SNN processing framework for the autonomous driving task

The processing framework consists of neural coding techniques and the SNN model. Three different coding techniques, including rate, TTFS, and RTF coding, were adopted in this task. The frame signal of the road conditions was obtained from a public dataset (DAVIS Driving Dataset 2017). The rate coding scheme converts each pixel value in the frame into a spike train with a firing rate proportional to the light intensity. In addition, the generated spikes follow a Poisson distribution. The TTFS coding scheme utilises only one spike to encode the light intensity of each pixel, and the firing time attenuates exponentially with increasing light intensity. With this scheme, higher light intensity leads to earlier spike firing times. The RTF scheme coding combines the characteristics of the above two methods, and the input pixel grey values are encoded as pulse trains with a firing time (1.2–20.0 μs) and firing rate (0–1.6 MHz). Finally, these three coding schemes are all implemented over 15 time steps.

The SNN model used in this task has a ResNet-18 architecture, and LIF neurons are used to process the input spikes. The numbers of LIF neurons in layers 1, 2–5, 6–9, 10–13, and 14–17 are 14 k, 896 k, 448 k, 160 k, and 120 k, respectively. LIF neurons have dynamic features and are thus powerful and energy-efficient in predicting the steering angle and speed. The updated value of the membrane potential is calculated by inputting the presynaptic neuronal spikes \(Xi\) of the neuron multiplied by the synaptic weights \(Wi\), and the membrane potential of the postsynaptic neuron in the next layer is calculated as follows:

$${V}_{{mem}}(t+1)=\beta {V}_{{mem}}(t)+{\sum }_{i=1}^{k}{W}_{i}^{T}{X}_{i}(t)-R\,\left[\beta {V}_{{mem}}(t)+{\sum }_{i=1}^{k}{W}_{i}^{T}{X}_{i}(t)\right]$$
(1)
$$R=\left\{\begin{array}{cc}1,& if\,{V}_{{mem}} > {V}_{th}\\ 0,& otherwise\end{array}\right.$$
(2)

where \(\beta\) and \(k\) are the membrane potential decay rate and the number of neurons in this layer, respectively. \(T\) is the transposition operation.

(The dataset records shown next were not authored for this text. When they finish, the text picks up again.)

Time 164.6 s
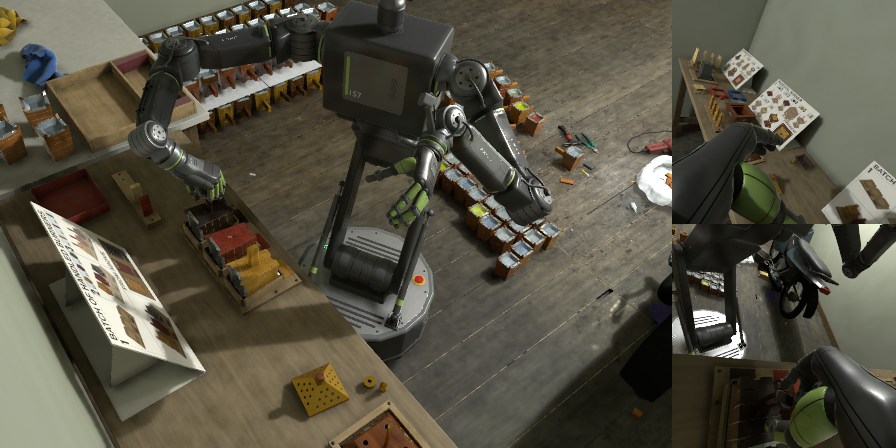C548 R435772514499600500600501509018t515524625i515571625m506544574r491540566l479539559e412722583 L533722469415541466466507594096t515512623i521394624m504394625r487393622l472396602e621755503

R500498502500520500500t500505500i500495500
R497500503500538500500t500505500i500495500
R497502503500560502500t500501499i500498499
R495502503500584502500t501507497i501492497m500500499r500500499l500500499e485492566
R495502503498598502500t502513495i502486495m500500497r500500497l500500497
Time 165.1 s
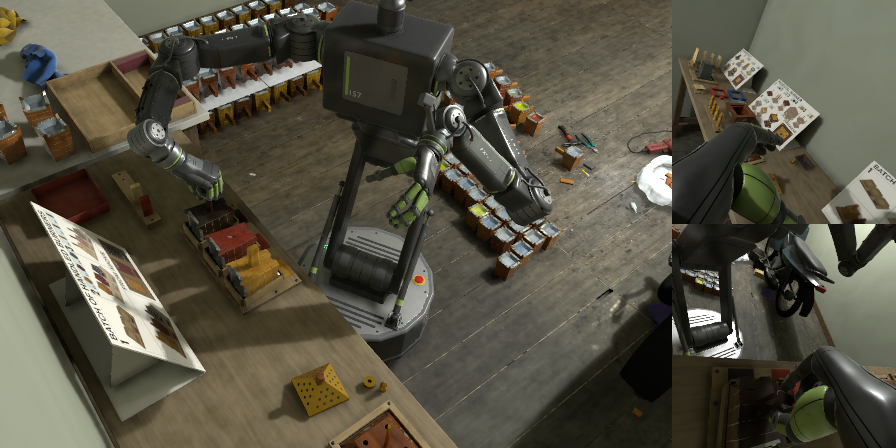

If the membrane potential of the LIF neuron is more than the threshold, the neuron generates a spike, which is used as the input to the next layer. Then, the membrane potential is reset to zero.

In this experiment, the mean absolute error (MAE) loss function is adopted to evaluate the difference between the predicted value and the ground truth label in the dataset. The loss is computed as follows:

$$Loss(x,y)=\frac{1}{n}{\sum }_{i=1}^{n}\bigg|{y}_{i}-{x}_{i}\bigg|$$
(3)

Then, to train the proposed SNN, a surrogate gradient descent algorithm—backpropagation through time (BPTT)—is used to update the synaptic weights. In the BPTT scheme, the network is unrolled in the time dimension to calculate the weight update value. The details of the weight update process are as follows:

$$\Delta {w}^{l}={\sum }_{n}\frac{\partial {L}_{total}}{\partial {o}_{t}^{l}}\frac{\partial {o}_{t}^{l}}{\partial {V}_{t}^{l}}\frac{\partial {V}_{t}^{l}}{\partial {w}^{l}}$$
(4)
$$\frac{\partial {o}_{t}^{l}}{\partial {V}_{t}^{l}}=\left\{\begin{array}{cc}H^{\prime} _{1}({V}_{i}-{V}_{th}),& if{o}_{t}^{l}={S}_{t}^{l}\\ 1,\hfill & if{o}_{t}^{l}={V}_{t}^{l}\end{array}\right.$$
(5)

where \({w}^{l}\) is the weight in the spike layers, and \({L}_{total}\) is the total loss between the prediction and the ground truth label in the dataset. \({o}_{t}^{l}\), \({V}_{t}^{l}\) and \({w}^{l}\) are the output of the neuron, the membrane potential of the LIF neuron at time \(t\), and the weight in the spike layers. \({S}_{t}^{l}\) is the output spike of the LIF neuron at time \(t\). The shifted Arctan function \({H}_{1}(x)=\frac{1}{\pi }\arctan (\pi x)+\frac{1}{2}\) is used as the surrogate function to replace the Heaviside function of the LIF neuron during the backpropagation process. In addition, the dataset consists of 20 k scene frames, which are divided into training and testing sets. The first 80% of the data are used to train the model, and the remaining 20% of the data are used to validate the model’s performance. Finally, we use dropout and regularisation to prevent overfitting and improve model performance.